Here are some common mistakes to avoid when simplifying algebraic expressions:

  • Not using the distributive property: Failing to use the distributive property can lead to incorrect simplifications.
  • Not combining like terms: Failing to combine like terms can lead to incorrect simplifications.
  • Not simplifying constant terms: Failing to simplify constant terms can lead to incorrect simplifications.
  • Not using the commutative and associative properties: Failing to use the commutative and associative properties can lead to incorrect simplifications.

Conclusion

Introduction

In our previous article, we discussed the importance of simplifying algebraic expressions and provided a step-by-step guide on how to simplify the expression [$(4x - 3) + (2x - 4)$. In this article, we will answer some frequently asked questions about simplifying algebraic expressions.

Q: What is the distributive property, and how is it used in simplifying algebraic expressions?

A: The distributive property is a fundamental concept in algebra that states that for any numbers a, b, and c, the following equation holds:

a(b + c) = ab + ac

The distributive property is used to simplify expressions by distributing the negative sign to the terms inside the parentheses.
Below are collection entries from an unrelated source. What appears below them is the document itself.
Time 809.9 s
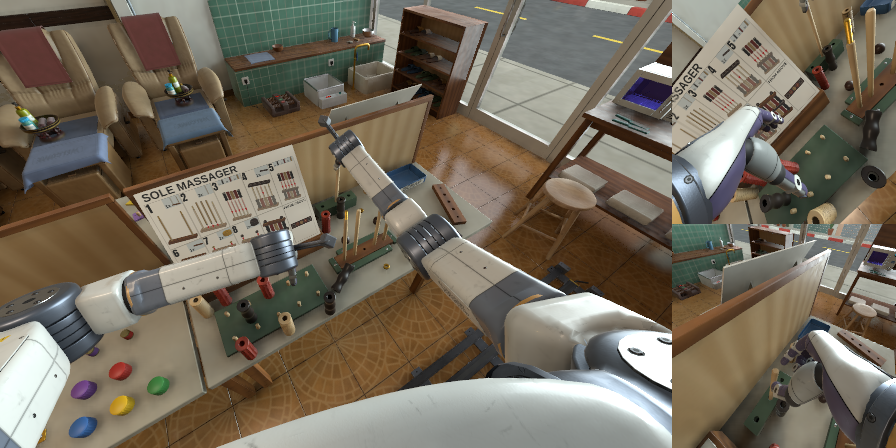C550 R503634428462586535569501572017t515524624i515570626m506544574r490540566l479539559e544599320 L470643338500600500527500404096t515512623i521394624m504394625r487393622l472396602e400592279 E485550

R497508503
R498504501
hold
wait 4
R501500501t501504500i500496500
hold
For example, in the expression [$(4x - 3) + (2x - 4)$, we can apply the distributive property to get:

4x - 3 + 2x - 4

Q: What are like terms, and how are they combined in simplifying algebraic expressions?

A: Like terms are terms that have the same variable raised to the same power. In the expression [$(4x - 3) + (2x - 4)$, we have two like terms: 4x and 2x. We can combine these terms by adding their coefficients:

4x + 2x = 6x

Q: How do I simplify constant terms in an algebraic expression?
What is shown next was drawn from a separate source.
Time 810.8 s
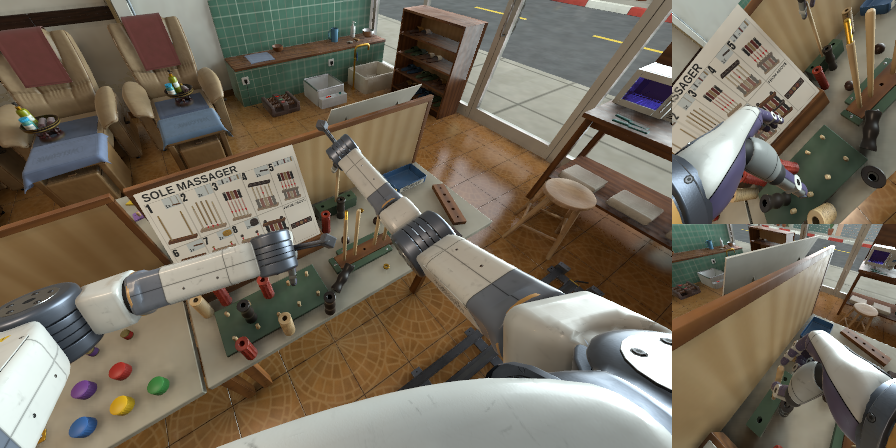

A: Constant terms are terms that do not have a variable. In the expression [$(4x - 3) + (2x - 4)$, we have two constant terms: -3 and -4. We can combine these terms by adding them:

-3 + (-4) = -7

Q: What is the commutative property, and how is it used in simplifying algebraic expressions?

A: The commutative property states that the order of the terms in an expression does not change the value of the expression. For example, in the expression [$(4x - 3) + (2x - 4)$, we can rearrange the terms to get:

2x - 4 + 4x - 3

The commutative property is used to rearrange the terms in an expression and make it easier to simplify.

Q: What is the associative property, and how is it used in simplifying algebraic expressions?

A: The associative property states that the order in which we perform operations in an expression does not change the value of the expression. For example, in the expression [$(4x - 3) + (2x - 4)$, we can group the terms as follows:

(4x - 3) + (2x - 4) = (4x + 2x) + (-3 - 4)

The associative property is used to group the terms in an expression and make it easier to simplify.

Q: How do I know when to use the distributive property, the commutative property, and the associative property in simplifying algebraic expressions?

A: The distributive property, the commutative property, and the associative property are all used to simplify algebraic expressions. The distributive property is used to distribute the negative sign to the terms inside the parentheses. The commutative property is used to rearrange the terms in an expression. The associative property is used to group the terms in an expression.

Q: What are some common mistakes to avoid when simplifying algebraic expressions?

A: Some common mistakes to avoid when simplifying algebraic expressions include:

  • Not using the distributive property
  • Not combining like terms
  • Not simplifying constant terms
  • Not using the commutative and associative properties

Conclusion

In conclusion, simplifying algebraic expressions is an essential skill in mathematics. By understanding the distributive property, combining like terms, simplifying constant terms, and using the commutative and associative properties, we can simplify expressions and solve problems more effectively. By following the tips and avoiding common mistakes, we can become proficient in simplifying algebraic expressions and tackle complex problems with confidence.